Lecture 7: Peer review of packages, and the package repositories/indices CRAN and PyPI

Learning objectives:

By the end of this lecture, students should be able to:

  • Explain the advantage of using of packages that have undergone peer review

  • List the rOpenSci and PyOpenSci organizations aims and goals

  • Describe the peer review process used by the rOpenSci and PyOpenSci organizations

  • Describe the requirements for publishing packages on CRAN and PyPI

  • Explain the philosophical difference between how CRAN and PyPI gatekeep pacakges, and how this impacts the packages that are found on each repository/index

rOpenSci

aims and goals:

rOpenSci fosters a culture that values open and reproducible research using shared data and reusable software.

We do this by:

  • Creating technical infrastructure in the form of carefully vetted, staff- and community-contributed R software tools that lower barriers to working with scientific data sources on the web

  • Creating social infrastructure through a welcoming and diverse community

  • Making the right data, tools and best practices more discoverable

  • Building capacity of software users and developers and fostering a sense of pride in their work

  • Promoting advocacy for a culture of data sharing and reusable software.

Source: https://ropensci.org/about/

rOpenSci’s open peer review process

  • Authors submit complete R packages to rOpenSci.

  • Editors check that packages fit into rOpenSci’s scope, run a series of automated tests to ensure a baseline of code quality and completeness, and then assign two independent reviewers.

  • Reviewers comment on usability, quality, and style of software code as well as documentation.

  • Authors make changes in response.

  • Once reviewers are satisfied with the updates, the package receives a badge of approval and joins rOpenSci’s suite of approved pacakges.

  • Happens openly, and publicly on GitHub in issues.

  • Process is quite iterative and fast. After reviewers post a first round of extensive reviews, authors and reviewers chat in an informal back-and-forth, only lightly moderated by an editor.

Source: https://numfocus.org/blog/how-ropensci-uses-code-review-to-promote-reproducible-science

rOpenSci’s Guidance and Standards

What aspects of a package are reviewed?

  • high-level best practices:

    • is the code reusable (e.g. follow the DRY principle)?

    • are sufficient edge cases tested?

    • etc

  • low-level standards:

    • are naming conventions for functions followed?

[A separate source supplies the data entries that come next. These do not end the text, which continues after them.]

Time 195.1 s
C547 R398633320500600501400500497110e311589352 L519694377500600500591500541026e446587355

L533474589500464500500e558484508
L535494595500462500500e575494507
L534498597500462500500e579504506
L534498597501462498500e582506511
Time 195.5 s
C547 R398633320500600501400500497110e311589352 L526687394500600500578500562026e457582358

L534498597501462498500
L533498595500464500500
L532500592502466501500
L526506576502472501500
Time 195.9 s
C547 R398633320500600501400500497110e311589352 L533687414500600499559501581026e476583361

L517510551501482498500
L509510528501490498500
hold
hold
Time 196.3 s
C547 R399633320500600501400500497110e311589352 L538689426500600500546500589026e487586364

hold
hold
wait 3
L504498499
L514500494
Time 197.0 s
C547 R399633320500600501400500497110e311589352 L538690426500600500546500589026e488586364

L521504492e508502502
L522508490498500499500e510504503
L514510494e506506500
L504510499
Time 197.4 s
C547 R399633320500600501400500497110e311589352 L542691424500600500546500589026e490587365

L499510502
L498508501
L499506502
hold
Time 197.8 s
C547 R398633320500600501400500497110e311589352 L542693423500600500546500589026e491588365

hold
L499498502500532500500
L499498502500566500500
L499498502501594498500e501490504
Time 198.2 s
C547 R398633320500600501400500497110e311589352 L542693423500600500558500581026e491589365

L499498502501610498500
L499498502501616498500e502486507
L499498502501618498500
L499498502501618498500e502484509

    • did they make the best choices of dependencies for the package’s intended tasks?

    • etc

Source: https://numfocus.org/blog/how-ropensci-uses-code-review-to-promote-reproducible-science

rOpenSci’s Review Guidebook

rOpenSci-reviewed packages:

Let’s look at an rOpenSci review!

All packages currently under review: https://github.com/ropensci/software-review/issues

What do you get for having your package reviewed by rOpenSci?

  • valuable feedback from the knowledgeable editors and reviewers

  • help with package maintenance and submission of your package to CRAN

  • promotion of your package on their website, blog and social media

  • packages that have a short accompanying paper can be automatically submitted to JOSS and fast-tracked for publication.

pyOpenSci

  • A new organization, modelled after rOpenSci

  • scope is Python packages

  • First package submitted to pyOpenSci was in May 2019

Practice peer review:

If you really enjoyed this course and the peer review…

You may want to consider getting involved with one of these organizations! Ways to get involved:

CRAN

  • CRAN (founded in 1997) stands for the “Comprehensive R Archive Network”

  • it is a collection of sites which host identical copies of:

    • R distribution(s)

    • the contributed extensions (i.e., packages)

    • documentation for R

    • binaries (i.e., packages)

  • as of 2012, there were 85 official ‘daily’ mirrors

Source: Hornik, K (2012). The Comprehensive R Archive Network. Wiley interdisciplinary reviews. Computational statistics. 4(4): 394-398. doi:10.1002/wics.1212

Binary vs source distributions, what’s the difference?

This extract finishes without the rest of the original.